IRAN: Khamenei’s Attempt for Unity End up With a Divided Hardline Faction

IRAN: Khamenei’s Attempt for Unity End up With a Divided Hardline Faction

Written by Sedighe Shahrokhi

In March 2020, during the regime’s sham parliamentary elections, the Guardian Council began to sideline the so-called “reformist” faction in accordance with Supreme Leader Ali Khamenei’s orders. Khamenei wanted a parliament full of undisputed loyalists to pave the way for a major purge in the presidential election in 2021, during which he sought to install a “young Hezbollahi government.”

In June 2021, the Guardian Council disqualified even Khamenei’s senior advisor, Ali Larijani, and then-vice president Eshagh Jahangiri, to ensure that then-Judiciary Chief Ebrahim Raisi could secure the presidency.

The explosive state of society had sounded all the alarm bells for Khamenei. He knew that the slightest rift at the top could cause a swift crackdown of looming uprisings. Warnings were given in advance that “officials should avoid destroying unity and unanimity” because the result would be the “fragmentation” of the entire system in the face of a population yearning for change.

It has now been five months since Raisi and his handpicked administration were installed to symbolize the “unification” of the entire establishment. But mounting crises are exposing widening cracks. Members of parliament attack Raisi’s cabinet every time a minister is summoned, warning the president about the consequences of his empty promises, increasing poverty, and the growing threat of a social explosion. The intensity of the infighting has reached a boiling point, forcing Khamenei to call the parties out in his speech in Qom on January 9. He warned the parliament and the government against “division” and “confrontation”.

It is clear that the intensity of the conflict is so serious that Khamenei’s behind-the-scenes efforts to contain it have gone unanswered, and now the helpless Supreme Leader has been forced to accept the scandal and the extensive associated losses, while publicly announcing the existence of a variety of “fronts” within his own faction.

One manifestation of this “division” and “confrontation” has emerged in connection with the Vienna talks. Ten months have passed since talks began but there is no realistic prospect of reviving the nuclear deal known as the JCPOA or lifting the sanctions.

There are now two major camps at loggerheads.

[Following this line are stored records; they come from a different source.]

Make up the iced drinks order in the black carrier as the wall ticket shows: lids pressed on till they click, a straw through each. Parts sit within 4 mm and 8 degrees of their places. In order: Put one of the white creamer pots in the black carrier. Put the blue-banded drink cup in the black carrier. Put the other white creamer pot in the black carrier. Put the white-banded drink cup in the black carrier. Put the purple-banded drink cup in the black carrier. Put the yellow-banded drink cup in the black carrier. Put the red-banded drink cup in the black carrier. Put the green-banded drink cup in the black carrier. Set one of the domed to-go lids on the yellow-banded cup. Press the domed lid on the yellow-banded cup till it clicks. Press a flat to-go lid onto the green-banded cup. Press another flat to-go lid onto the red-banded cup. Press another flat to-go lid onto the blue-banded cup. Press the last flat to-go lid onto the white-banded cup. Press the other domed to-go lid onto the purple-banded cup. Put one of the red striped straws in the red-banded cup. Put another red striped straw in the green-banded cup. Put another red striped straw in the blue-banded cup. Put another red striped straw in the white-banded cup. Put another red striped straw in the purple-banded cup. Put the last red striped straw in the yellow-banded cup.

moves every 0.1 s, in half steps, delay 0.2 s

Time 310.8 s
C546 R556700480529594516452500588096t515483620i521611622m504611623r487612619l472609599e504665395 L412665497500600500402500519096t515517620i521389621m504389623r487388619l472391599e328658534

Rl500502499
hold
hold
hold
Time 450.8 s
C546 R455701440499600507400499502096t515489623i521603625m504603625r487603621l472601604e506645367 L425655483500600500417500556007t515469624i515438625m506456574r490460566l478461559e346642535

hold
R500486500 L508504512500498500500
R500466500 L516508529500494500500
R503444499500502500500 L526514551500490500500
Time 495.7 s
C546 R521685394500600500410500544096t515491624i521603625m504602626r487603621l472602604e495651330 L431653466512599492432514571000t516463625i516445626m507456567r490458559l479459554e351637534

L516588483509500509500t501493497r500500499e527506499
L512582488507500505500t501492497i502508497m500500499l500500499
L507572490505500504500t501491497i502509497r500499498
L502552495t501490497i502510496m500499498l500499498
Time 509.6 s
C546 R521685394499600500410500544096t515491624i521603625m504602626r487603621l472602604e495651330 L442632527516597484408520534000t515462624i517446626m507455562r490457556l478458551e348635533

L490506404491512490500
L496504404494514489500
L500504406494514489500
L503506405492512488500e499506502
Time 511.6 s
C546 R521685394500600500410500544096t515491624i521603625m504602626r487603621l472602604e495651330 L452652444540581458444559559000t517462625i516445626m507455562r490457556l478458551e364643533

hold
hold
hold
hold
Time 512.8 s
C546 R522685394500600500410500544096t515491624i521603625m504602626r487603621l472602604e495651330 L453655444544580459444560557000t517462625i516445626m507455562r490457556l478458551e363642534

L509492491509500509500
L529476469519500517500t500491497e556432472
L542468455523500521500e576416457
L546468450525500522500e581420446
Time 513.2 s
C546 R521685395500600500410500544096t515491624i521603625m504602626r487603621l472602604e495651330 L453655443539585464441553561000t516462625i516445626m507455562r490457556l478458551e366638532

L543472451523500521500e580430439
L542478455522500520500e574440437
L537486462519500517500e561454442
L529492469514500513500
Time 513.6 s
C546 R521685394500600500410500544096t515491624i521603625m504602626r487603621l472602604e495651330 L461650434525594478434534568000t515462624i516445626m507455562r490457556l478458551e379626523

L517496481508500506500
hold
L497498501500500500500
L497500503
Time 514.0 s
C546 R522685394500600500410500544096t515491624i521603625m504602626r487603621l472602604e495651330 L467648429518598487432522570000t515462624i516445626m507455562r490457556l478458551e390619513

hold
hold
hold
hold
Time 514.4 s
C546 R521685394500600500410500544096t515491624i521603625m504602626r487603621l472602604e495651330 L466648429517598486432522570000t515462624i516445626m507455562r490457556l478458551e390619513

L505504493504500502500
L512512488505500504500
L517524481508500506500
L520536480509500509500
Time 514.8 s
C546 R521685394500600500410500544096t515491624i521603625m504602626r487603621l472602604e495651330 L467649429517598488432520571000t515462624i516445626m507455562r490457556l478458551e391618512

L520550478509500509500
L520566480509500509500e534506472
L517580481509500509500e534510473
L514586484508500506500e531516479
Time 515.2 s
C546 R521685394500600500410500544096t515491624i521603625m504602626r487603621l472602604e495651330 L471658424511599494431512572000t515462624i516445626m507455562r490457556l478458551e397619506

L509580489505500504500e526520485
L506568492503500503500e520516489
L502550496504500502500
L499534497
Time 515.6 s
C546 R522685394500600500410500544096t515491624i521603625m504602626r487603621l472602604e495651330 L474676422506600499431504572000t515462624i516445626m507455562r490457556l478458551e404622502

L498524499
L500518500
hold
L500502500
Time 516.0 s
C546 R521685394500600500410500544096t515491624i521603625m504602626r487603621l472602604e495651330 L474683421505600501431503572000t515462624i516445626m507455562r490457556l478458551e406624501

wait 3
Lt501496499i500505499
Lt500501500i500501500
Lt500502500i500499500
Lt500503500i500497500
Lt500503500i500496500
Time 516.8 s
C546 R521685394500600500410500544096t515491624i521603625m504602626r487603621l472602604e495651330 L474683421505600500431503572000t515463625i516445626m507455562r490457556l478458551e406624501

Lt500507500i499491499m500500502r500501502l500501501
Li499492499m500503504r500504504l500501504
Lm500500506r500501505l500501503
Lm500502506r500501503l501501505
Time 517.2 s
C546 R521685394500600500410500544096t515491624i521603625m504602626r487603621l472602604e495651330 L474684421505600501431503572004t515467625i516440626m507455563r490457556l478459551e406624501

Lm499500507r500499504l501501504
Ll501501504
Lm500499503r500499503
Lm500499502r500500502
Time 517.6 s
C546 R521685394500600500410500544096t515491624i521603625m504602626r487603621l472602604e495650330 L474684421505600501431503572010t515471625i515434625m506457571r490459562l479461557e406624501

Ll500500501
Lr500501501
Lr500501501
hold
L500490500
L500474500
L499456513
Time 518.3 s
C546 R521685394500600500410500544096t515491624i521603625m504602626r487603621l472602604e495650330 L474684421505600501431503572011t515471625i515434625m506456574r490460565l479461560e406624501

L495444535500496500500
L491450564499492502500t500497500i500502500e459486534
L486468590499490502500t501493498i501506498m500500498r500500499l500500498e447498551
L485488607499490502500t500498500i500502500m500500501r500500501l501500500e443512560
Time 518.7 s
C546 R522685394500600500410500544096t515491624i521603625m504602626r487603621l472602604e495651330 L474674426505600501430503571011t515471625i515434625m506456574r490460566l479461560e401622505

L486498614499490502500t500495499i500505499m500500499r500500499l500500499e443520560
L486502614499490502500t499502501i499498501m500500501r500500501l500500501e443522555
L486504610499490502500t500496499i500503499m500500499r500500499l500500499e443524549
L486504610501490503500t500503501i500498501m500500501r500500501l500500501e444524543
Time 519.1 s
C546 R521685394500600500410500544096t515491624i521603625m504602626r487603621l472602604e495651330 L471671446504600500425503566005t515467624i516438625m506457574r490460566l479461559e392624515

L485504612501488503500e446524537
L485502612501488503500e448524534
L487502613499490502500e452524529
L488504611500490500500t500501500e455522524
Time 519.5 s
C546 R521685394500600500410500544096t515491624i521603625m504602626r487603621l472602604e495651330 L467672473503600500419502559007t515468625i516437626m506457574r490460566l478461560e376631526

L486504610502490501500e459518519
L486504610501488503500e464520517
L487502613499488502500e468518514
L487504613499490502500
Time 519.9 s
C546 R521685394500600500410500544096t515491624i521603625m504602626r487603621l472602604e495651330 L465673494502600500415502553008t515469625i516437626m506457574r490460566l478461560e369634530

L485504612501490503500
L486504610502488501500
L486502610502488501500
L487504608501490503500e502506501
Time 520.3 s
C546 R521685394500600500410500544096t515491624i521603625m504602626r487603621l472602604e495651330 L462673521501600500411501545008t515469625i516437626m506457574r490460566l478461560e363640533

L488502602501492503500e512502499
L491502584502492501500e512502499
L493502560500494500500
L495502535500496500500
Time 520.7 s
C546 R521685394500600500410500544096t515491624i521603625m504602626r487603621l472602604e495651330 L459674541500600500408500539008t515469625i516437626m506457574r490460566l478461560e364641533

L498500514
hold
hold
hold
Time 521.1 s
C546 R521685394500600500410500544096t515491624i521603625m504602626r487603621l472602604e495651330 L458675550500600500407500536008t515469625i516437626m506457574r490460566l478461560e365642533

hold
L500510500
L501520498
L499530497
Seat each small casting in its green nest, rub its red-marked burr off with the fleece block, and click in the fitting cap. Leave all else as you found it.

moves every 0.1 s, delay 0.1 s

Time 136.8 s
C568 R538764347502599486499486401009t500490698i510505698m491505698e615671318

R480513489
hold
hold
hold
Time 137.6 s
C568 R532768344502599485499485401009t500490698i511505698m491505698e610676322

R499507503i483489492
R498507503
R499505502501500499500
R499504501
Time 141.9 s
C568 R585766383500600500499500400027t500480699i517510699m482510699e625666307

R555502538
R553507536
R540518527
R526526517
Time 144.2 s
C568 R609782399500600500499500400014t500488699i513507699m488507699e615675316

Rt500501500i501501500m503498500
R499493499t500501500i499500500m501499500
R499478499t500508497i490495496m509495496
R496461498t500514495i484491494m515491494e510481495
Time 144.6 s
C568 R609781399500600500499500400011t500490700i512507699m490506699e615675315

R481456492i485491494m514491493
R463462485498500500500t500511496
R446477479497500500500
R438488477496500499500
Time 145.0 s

One camp includes the parliament speaker, Mohammad Bagher Qalibaf; presidential deputy for economic affairs, Mohsen Rezaei; the supreme leader’s senior advisor, Ali Akbar Velayati; and, other government officials. They emphasize that the economic suffocation and the severity of the danger of a social explosion have reached a critical mass and that there is no other way for the system but to “interact with the world” while submitting to the will of world powers.

The other camp is comprised of figures like Ahmad Alamolhoda, father-in-law of Ebrahim Raisi and Khamenei’s representative in Mashhad, along with Hossein Shariyatmadari, the editor in chief of the Kayhan daily, as well as some other ultraconservative voices who are said to be led by Mojtaba Khamenei, the Supreme Leader’s eldest son. They say that the explosive state of society is very serious and accepting the P4+1 terms will not solve the problem, but rather it will accelerate the regime’s disintegration. They add that such an outcome would aggravate the regime’s weakened position while encouraging the regime’s opponents and paving the way for enormous social unrest.

Ali Khamenei, who usually tries to appear non-partisan and avoids taking clear stances that might backfire, was forced to come out of hiding and instruct his own faction to avoid further antagonizing other factions. But as the regime is facing an increasingly united international community, a more unified Middle East region, and an all-time high determination of a restive society to bring about change, it’s just a matter of when, rather than if, the regime will ultimately collapse and be overthrown.